Nas instituições de ensino, a abordagem da cultura africana e afro-brasileira é, muitas vezes, limitada. Embora a Lei, que obriga o ensino de História e Cultura afro-brasileira, tenha sido um avanço, na prática, muitas escolas ainda não implementam essa exigência de forma adequada. Em parte, isso ocorre pela falta de capacitação dos educadores e de materiais didáticos que valorizem as raízes africanas de forma crítica e aprofundada. Além disso, o currículo escolar, muitas vezes, ignora ou reduz a contribuição africana à história do Brasil a um simples aspecto de resistência à escravidão, sem considerar sua riqueza cultural, artística, religiosa e política. (Melhore a abordagem dessa discussão)

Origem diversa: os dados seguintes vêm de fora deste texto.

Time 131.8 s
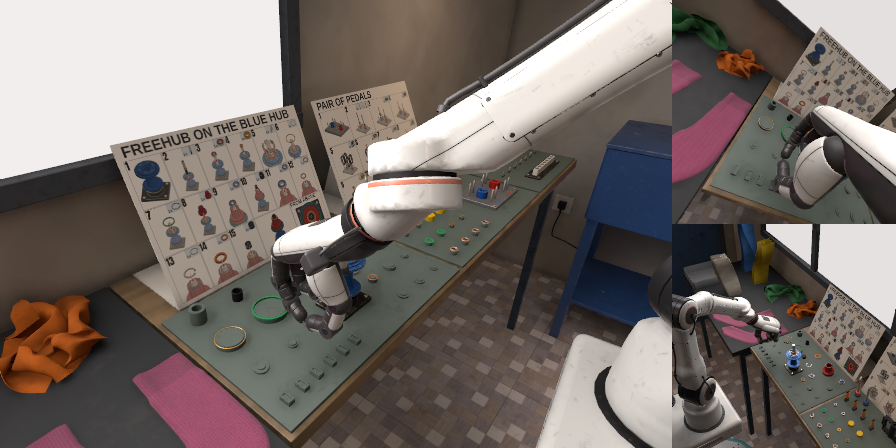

(Boa estratégia coesiva) Outro desafio é a falta de representatividade nos espaços de poder e na mídia, onde as narrativas sobre a população negra ainda são, em grande medida, estereotipadas ou marginalizadas. Isso impacta a autoestima dos jovens negros, que se veem pouco refletidos nas produções culturais e nos conteúdos escolares. O sistema educacional, ao não valorizar adequadamente a herança africana, contribui para a perpetuação de estigmas que dificultam a construção de uma identidade plural e inclusiva. (Melhore a apresentação dessa discussão)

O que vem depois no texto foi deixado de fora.